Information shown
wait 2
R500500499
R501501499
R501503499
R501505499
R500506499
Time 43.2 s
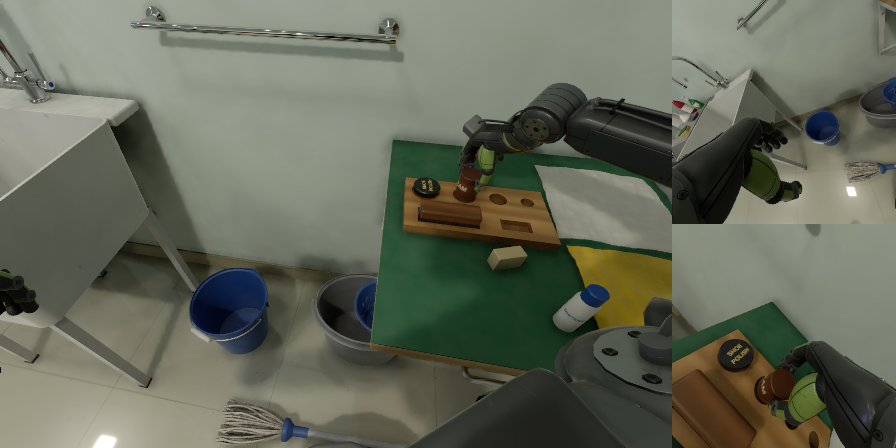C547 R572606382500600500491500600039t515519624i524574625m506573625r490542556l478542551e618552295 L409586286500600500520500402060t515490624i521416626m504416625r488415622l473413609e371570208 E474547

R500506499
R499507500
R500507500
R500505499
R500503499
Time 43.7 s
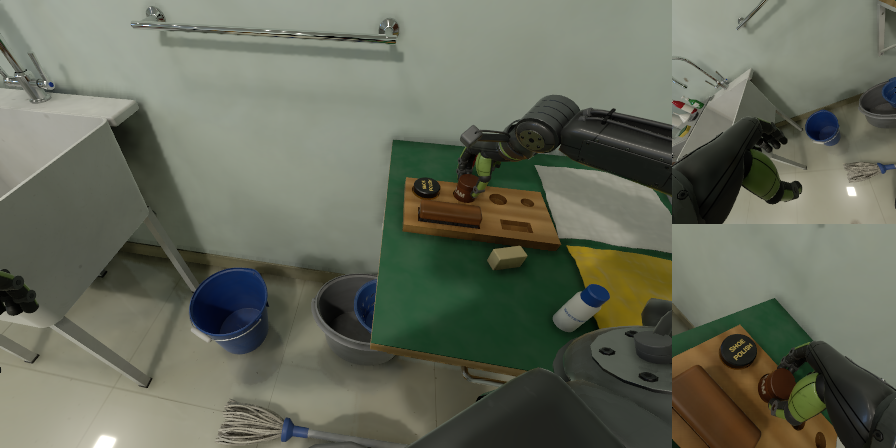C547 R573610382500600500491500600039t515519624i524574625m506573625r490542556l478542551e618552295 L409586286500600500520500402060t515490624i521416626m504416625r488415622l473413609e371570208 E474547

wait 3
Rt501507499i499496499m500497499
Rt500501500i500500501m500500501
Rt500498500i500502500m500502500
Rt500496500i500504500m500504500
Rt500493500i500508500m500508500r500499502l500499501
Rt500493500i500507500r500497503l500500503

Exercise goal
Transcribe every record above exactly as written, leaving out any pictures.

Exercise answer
wait 2
R500500499
R501501499
R501503499
R501505499
R500506499
Time 43.2 s
C547 R572606382500600500491500600039t515519624i524574625m506573625r490542556l478542551e618552295 L409586286500600500520500402060t515490624i521416626m504416625r488415622l473413609e371570208 E474547

R500506499
R499507500
R500507500
R500505499
R500503499
Time 43.7 s
C547 R573610382500600500491500600039t515519624i524574625m506573625r490542556l478542551e618552295 L409586286500600500520500402060t515490624i521416626m504416625r488415622l473413609e371570208 E474547

wait 3
Rt501507499i499496499m500497499
Rt500501500i500500501m500500501
Rt500498500i500502500m500502500
Rt500496500i500504500m500504500
Rt500493500i500508500m500508500r500499502l500499501
Rt500493500i500507500r500497503l500500503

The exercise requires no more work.